I've been thinking lots and lots lately about taking up art journaling. The last few months (maybe even since last year, in fact) I've been doing (or trying to do) lots of soul-searching. I feel as though I'm at the age where one tends to feel "lost." I'm 25 (soon to be 26) and married to an amazing man and have a little family of our own (but still pre-kids). But at the same time, I am still feeling a struggle, a resistance. Maybe it is to find who I am, where I belong, what I believe in, and who really is Kelster Jean. I know I've been struggling between sharing strictly craft projects and every day life on my blog, and finding a happy medium has been hard.
Also, in less than one year, we have 1) moved three times 2) had a drastic change in our every day life schedule with Alex switching from first shift to second shift (second shift hours are from 4:00 p.m. to 2:30 a.m.), 3) said goodbye to yet another vehicle and said hello to a new one (and hello to new car payments) 4) have learned lots about what it takes to build a successful marriage.
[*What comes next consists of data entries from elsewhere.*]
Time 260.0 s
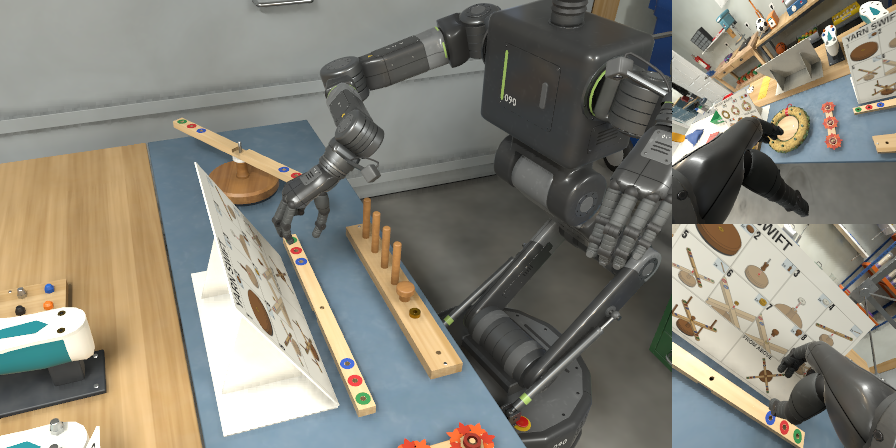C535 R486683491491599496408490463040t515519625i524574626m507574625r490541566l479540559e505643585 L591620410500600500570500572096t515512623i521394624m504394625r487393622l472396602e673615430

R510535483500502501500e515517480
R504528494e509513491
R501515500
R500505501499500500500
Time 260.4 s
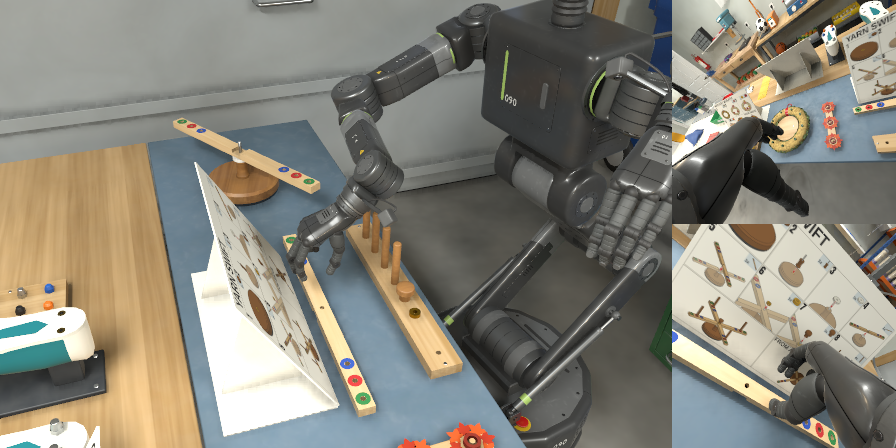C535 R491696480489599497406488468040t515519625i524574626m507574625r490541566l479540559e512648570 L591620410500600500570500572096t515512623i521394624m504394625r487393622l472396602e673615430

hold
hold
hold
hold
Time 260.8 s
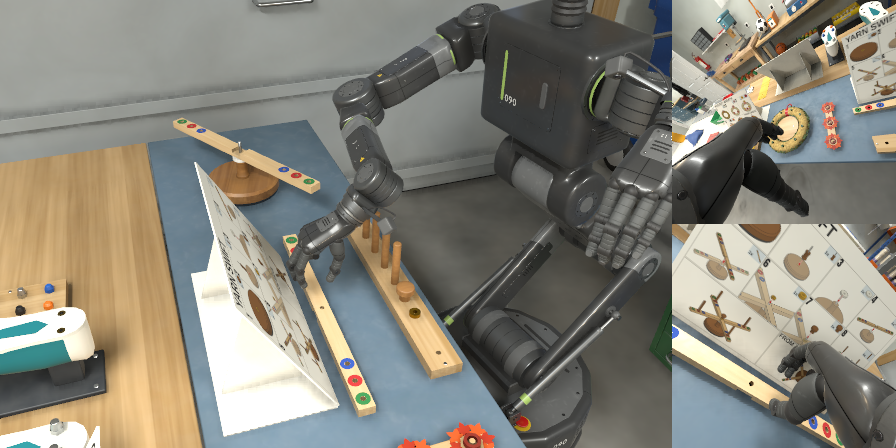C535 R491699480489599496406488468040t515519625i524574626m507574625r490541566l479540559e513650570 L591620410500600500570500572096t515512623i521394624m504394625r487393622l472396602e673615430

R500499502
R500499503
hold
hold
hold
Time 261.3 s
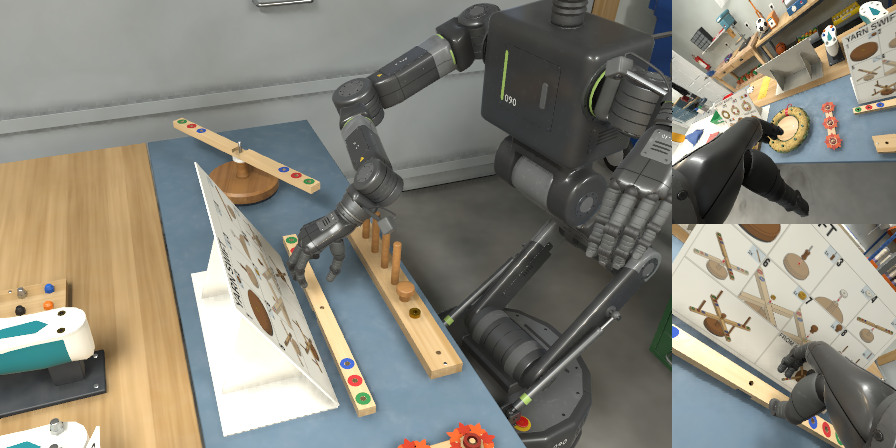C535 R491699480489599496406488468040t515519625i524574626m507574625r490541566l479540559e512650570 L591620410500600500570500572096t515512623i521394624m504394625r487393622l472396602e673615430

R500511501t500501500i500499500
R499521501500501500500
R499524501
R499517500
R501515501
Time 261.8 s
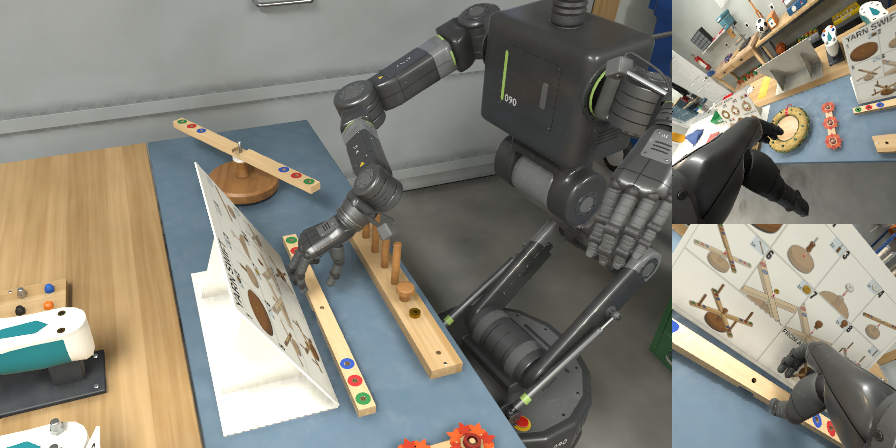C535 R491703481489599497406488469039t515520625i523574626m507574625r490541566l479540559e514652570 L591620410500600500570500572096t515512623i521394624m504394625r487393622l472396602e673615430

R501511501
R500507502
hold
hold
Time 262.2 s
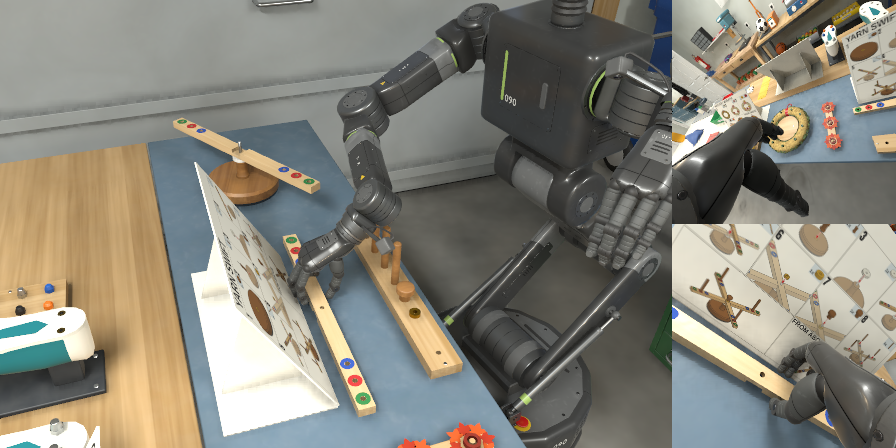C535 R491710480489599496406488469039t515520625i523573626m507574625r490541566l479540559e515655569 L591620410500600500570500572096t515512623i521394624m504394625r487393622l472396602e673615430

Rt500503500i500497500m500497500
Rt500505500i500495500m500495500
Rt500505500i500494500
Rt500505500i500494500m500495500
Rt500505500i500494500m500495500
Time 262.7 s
On a personal level, I have 1) gone through a rather difficult anxiety period 2) took on a new assignment at my day job that doubled my work load 3) let a lot of things go that I once enjoyed (and sometimes fell as though I don't really know what it is that I enjoy.) 4) have learned lots about what it takes to be a wife, but still have lots to learn.
I also have been struggling with my appearance. Growing into a woman, I have curves that are unnatural to me and hard to dress. I'm short, with a short torso, but long legs, and wide hipbones that often get in the way. I have a hard time finding clothes and an even harder time finding clothes that I feel confident in. It makes me feel uninspired and unmotivated.
So I've been looking around for art journal inspiration. I came across this page from a friend and fellow blogger, Lee-Anne. Her page above is one of the first pages I saw, and I loved it. Her quote on the left page reads "Happiness isn't a goal that can be directly pursued, but rather is the indirect consequence of a life well lived." This is the inspiration I need to create a better version of me.
I started a Pinterest board where I have been pinning ideas for my art journal. You can view it here. I also found a blog with Tips On A Lovely Life that I would love to incorporate into my journal (source above). I think having a journal to get messy, pour my heart out, and look back on during my rougher times, is exactly what I need. I may or may not share my pages on my blog. Some may be deeply personal and I don't know if I want them out in the world for the public to see. Some pages may just be for me. But some I will share.
And now, a final question, do you art journal? Do you have any words of advice, thoughts, or opinions? Thank you for reading my everlong post about art journaling.